In the first months of life, most of the developmental milestones appeared normal (postural control, standing upright, and first steps, with no previous crawling). The most significant delay was that of the appearance of the first words and sentences.
At the time of detection, the mother was 39 years old. She has a degree in teaching and was working in a daycare center as an early childhood educator, although she is currently not in paid employment. The father was 38 years old and is a health psychologist; he was actively working at the time of detection but is currently in a private company. Peter has an older sister (aged 7 at the time of diagnosis) with typical development. There was no family history of ASD in either parent. Regarding the family history of central nervous system pathology, only one grandparent, the maternal grandmother, had been diagnosed with Alzheimer’s disease.

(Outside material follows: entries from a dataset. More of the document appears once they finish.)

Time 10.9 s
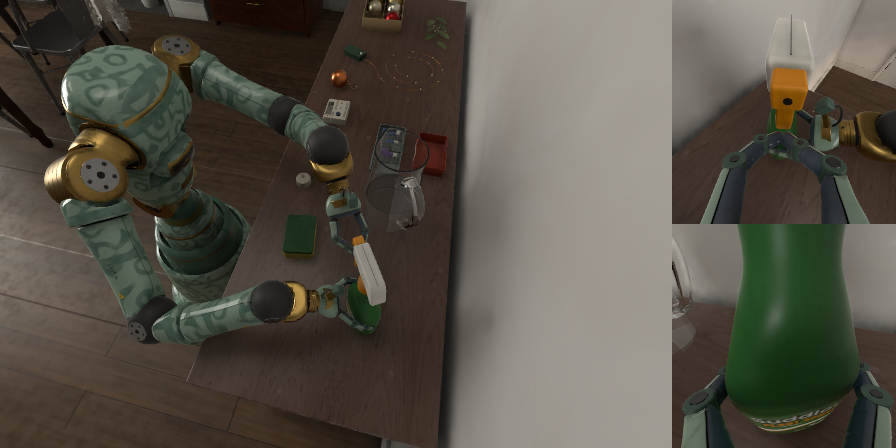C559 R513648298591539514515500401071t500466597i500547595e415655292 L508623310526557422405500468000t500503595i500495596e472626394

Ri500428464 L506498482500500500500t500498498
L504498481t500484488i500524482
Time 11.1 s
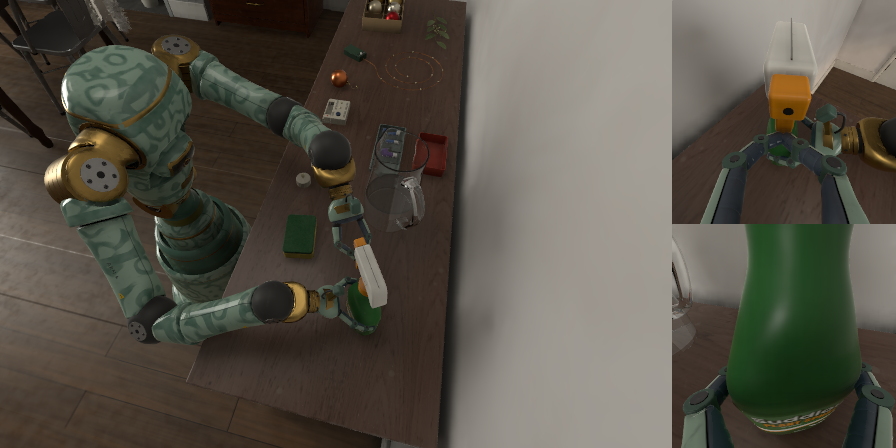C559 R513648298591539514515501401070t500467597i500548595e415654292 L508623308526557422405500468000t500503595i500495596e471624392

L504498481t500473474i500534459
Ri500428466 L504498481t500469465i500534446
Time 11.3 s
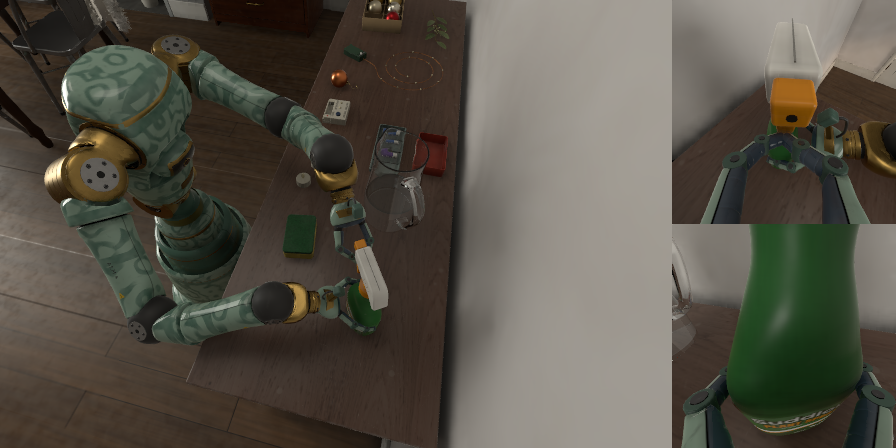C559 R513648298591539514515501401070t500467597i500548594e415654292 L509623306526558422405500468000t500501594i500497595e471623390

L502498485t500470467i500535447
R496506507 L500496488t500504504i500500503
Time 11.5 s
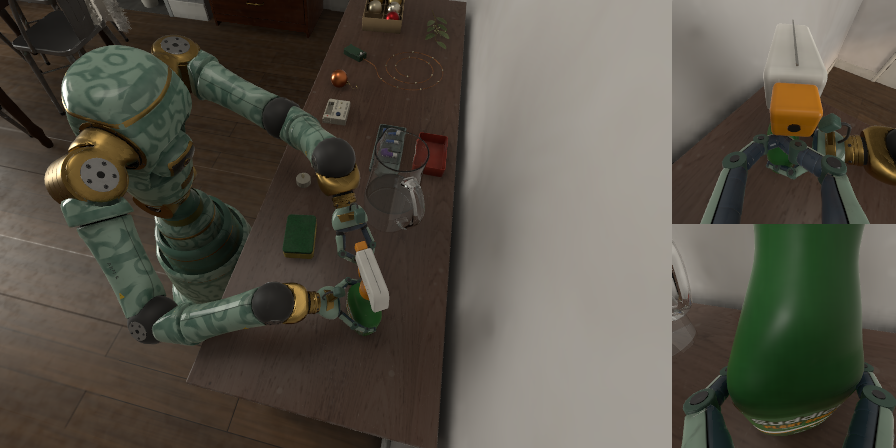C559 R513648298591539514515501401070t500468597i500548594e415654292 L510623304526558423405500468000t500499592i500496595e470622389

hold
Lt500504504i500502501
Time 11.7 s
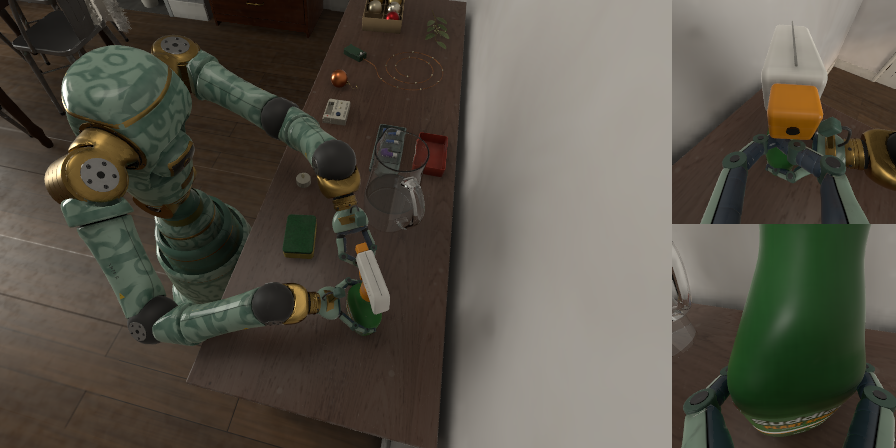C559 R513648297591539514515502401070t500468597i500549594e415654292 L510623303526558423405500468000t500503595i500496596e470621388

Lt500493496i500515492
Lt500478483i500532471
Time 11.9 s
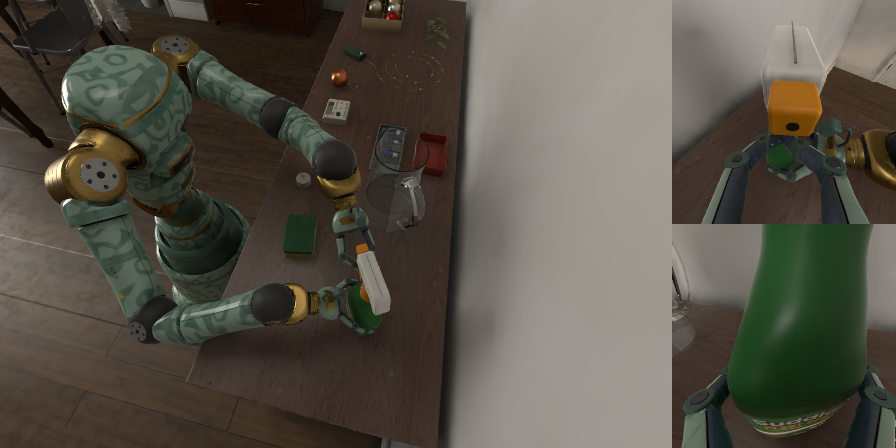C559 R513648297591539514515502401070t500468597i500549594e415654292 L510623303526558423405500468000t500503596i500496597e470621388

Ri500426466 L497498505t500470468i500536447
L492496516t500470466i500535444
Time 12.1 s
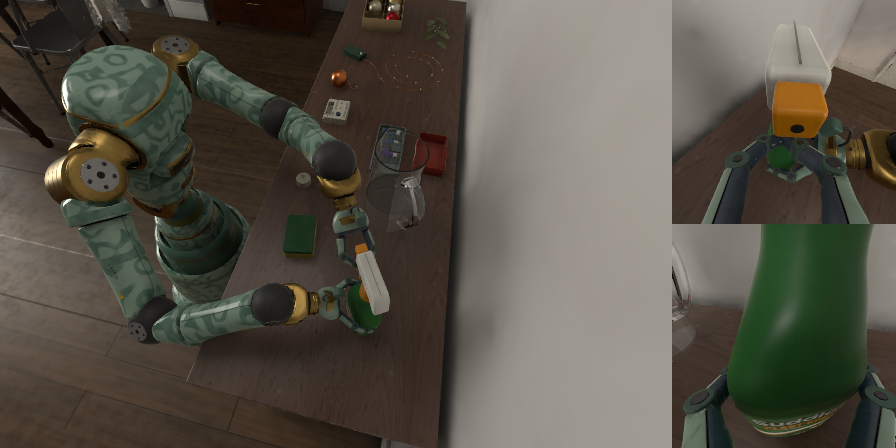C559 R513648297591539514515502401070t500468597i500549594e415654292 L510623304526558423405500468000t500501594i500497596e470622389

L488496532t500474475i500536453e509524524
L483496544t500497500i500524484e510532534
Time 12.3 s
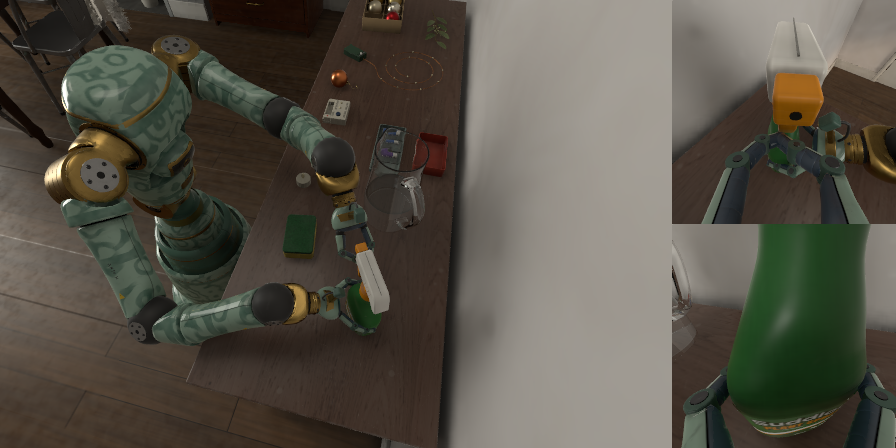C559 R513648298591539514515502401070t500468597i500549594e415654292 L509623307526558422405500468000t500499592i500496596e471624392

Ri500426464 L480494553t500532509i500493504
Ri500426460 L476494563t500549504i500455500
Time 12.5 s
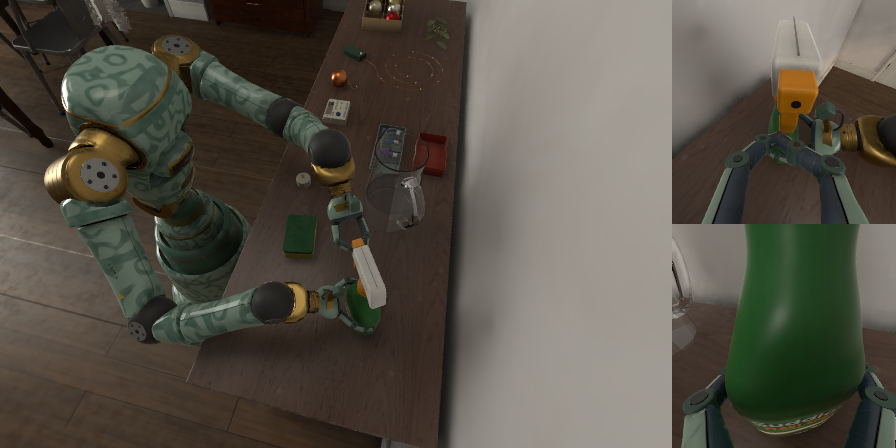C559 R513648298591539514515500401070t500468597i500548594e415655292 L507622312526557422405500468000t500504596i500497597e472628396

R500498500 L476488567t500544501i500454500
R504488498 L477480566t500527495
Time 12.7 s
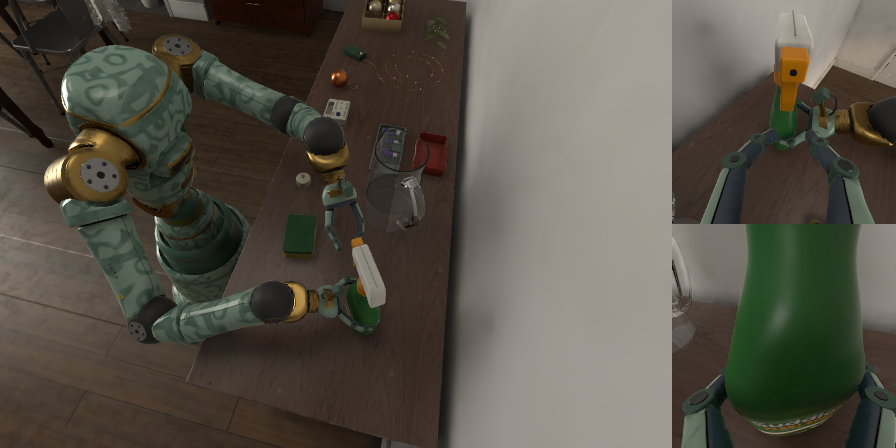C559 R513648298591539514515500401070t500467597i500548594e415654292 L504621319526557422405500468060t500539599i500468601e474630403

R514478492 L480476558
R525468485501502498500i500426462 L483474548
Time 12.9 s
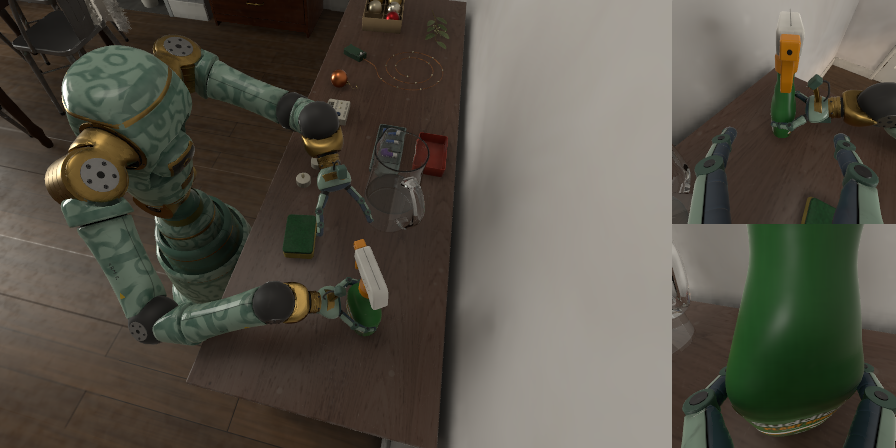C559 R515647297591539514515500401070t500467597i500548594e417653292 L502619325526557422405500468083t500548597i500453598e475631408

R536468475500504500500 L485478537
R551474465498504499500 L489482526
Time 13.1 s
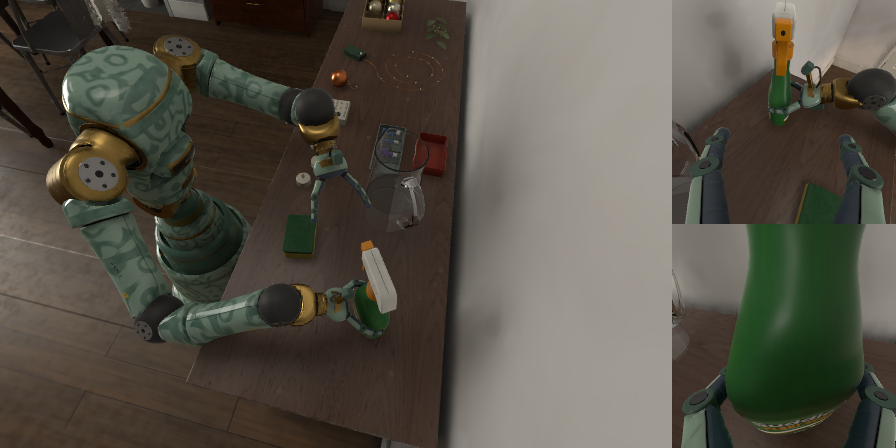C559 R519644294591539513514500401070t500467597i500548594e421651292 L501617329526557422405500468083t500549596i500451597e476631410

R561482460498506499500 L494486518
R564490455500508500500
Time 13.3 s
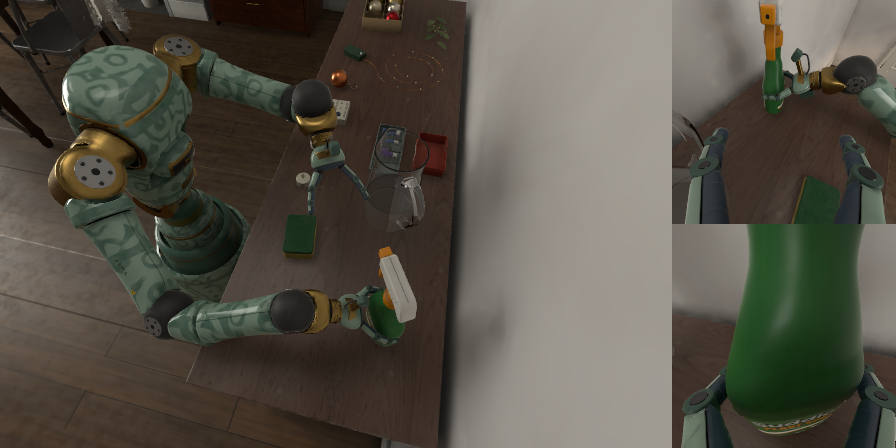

Until approximately 18 months of age, the parents reported that the child’s evolution was normal, without the presence of symptoms indicating a developmental anomaly. They described him as a happy, restless, and quite independent child. However, in retrospect, symptoms usually present in ASD, but which were perceived as normal at the time, were identified. The parents pointed out that the child showed a persistent liking for spinning objects and some stereotypical behaviors, such as hand flapping when he was happy (similar to his sister) and a tendency to tiptoe. Eye contact at the time of detection was low, and this deficiency was not so noticeable in the first year of life, with the parents assuring us that there was normalized eye contact at specific times, such as during breastfeeding.
2.2. Analysis and Description of Problem Behaviors
The Battelle Developmental Inventory was used for functional diagnosis. At the time of the evaluation, the case was 23 months old and had the following developmental ages in each of the areas evaluated: personal/social: 13 months; adaptive: 14; motor: 16; expressive communication: 9; receptive communication: 19; global communication: 12; cognitive: 22; total equivalent age: 16 months. On the basis of these results, an individualized treatment program was designed at the early childhood care center.
The child was evaluated by the neuropediatric service at 24 months of age. In this first assessment, a provisional diagnosis of “communication and language disorder” was established; however, 2 months later, the diagnosis was updated to “suspected ASD” by the professional at the early childhood care center after the intervention had begun. The diagnosis of ASD was confirmed at 31 months after application of the Autism Diagnostic Observation Schedule (ADOS-2) [
27] with a score of 21. Scores between 8 and 11 points place the patient in the “autism spectrum” category and scores equal to or above 12 place the patient in the “autism” category, indicating that the child was strongly affected.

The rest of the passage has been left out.